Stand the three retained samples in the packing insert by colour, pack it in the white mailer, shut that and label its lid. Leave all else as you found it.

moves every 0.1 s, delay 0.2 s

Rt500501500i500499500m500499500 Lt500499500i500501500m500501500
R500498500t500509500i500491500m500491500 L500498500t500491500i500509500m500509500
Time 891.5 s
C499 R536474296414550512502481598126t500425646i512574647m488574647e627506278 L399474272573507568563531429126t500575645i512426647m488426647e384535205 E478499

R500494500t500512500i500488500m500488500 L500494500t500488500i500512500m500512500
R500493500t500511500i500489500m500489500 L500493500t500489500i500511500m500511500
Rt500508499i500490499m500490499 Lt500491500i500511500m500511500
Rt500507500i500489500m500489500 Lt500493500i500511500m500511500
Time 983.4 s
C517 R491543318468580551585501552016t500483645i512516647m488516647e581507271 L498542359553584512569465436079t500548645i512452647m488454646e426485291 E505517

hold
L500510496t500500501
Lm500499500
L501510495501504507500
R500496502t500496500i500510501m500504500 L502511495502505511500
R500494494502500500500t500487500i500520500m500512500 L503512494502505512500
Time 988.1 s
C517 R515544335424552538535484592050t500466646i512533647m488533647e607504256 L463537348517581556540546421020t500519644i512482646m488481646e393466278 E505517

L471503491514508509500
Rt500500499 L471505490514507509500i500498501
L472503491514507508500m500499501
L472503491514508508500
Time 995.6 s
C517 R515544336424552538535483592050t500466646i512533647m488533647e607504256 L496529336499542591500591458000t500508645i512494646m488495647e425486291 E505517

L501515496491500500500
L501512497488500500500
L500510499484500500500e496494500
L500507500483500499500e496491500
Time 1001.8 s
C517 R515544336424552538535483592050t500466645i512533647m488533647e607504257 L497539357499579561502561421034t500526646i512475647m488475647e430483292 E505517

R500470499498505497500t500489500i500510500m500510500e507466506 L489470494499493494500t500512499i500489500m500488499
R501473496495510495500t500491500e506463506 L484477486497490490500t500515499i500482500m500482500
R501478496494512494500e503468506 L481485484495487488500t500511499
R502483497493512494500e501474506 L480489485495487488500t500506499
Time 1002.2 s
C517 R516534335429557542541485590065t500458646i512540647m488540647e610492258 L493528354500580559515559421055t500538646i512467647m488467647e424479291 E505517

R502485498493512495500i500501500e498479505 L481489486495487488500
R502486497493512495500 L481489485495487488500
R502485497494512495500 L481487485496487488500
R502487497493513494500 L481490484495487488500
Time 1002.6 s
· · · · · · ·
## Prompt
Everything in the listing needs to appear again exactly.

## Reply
Stand the three retained samples in the packing insert by colour, pack it in the white mailer, shut that and label its lid. Leave all else as you found it.

moves every 0.1 s, delay 0.2 s

Rt500501500i500499500m500499500 Lt500499500i500501500m500501500
R500498500t500509500i500491500m500491500 L500498500t500491500i500509500m500509500
Time 891.5 s
C499 R536474296414550512502481598126t500425646i512574647m488574647e627506278 L399474272573507568563531429126t500575645i512426647m488426647e384535205 E478499

R500494500t500512500i500488500m500488500 L500494500t500488500i500512500m500512500
R500493500t500511500i500489500m500489500 L500493500t500489500i500511500m500511500
Rt500508499i500490499m500490499 Lt500491500i500511500m500511500
Rt500507500i500489500m500489500 Lt500493500i500511500m500511500
Time 983.4 s
C517 R491543318468580551585501552016t500483645i512516647m488516647e581507271 L498542359553584512569465436079t500548645i512452647m488454646e426485291 E505517

hold
L500510496t500500501
Lm500499500
L501510495501504507500
R500496502t500496500i500510501m500504500 L502511495502505511500
R500494494502500500500t500487500i500520500m500512500 L503512494502505512500
Time 988.1 s
C517 R515544335424552538535484592050t500466646i512533647m488533647e607504256 L463537348517581556540546421020t500519644i512482646m488481646e393466278 E505517

L471503491514508509500
Rt500500499 L471505490514507509500i500498501
L472503491514507508500m500499501
L472503491514508508500
Time 995.6 s
C517 R515544336424552538535483592050t500466646i512533647m488533647e607504256 L496529336499542591500591458000t500508645i512494646m488495647e425486291 E505517

L501515496491500500500
L501512497488500500500
L500510499484500500500e496494500
L500507500483500499500e496491500
Time 1001.8 s
C517 R515544336424552538535483592050t500466645i512533647m488533647e607504257 L497539357499579561502561421034t500526646i512475647m488475647e430483292 E505517

R500470499498505497500t500489500i500510500m500510500e507466506 L489470494499493494500t500512499i500489500m500488499
R501473496495510495500t500491500e506463506 L484477486497490490500t500515499i500482500m500482500
R501478496494512494500e503468506 L481485484495487488500t500511499
R502483497493512494500e501474506 L480489485495487488500t500506499
Time 1002.2 s
C517 R516534335429557542541485590065t500458646i512540647m488540647e610492258 L493528354500580559515559421055t500538646i512467647m488467647e424479291 E505517

R502485498493512495500i500501500e498479505 L481489486495487488500
R502486497493512495500 L481489485495487488500
R502485497494512495500 L481487485496487488500
R502487497493513494500 L481490484495487488500
Time 1002.6 s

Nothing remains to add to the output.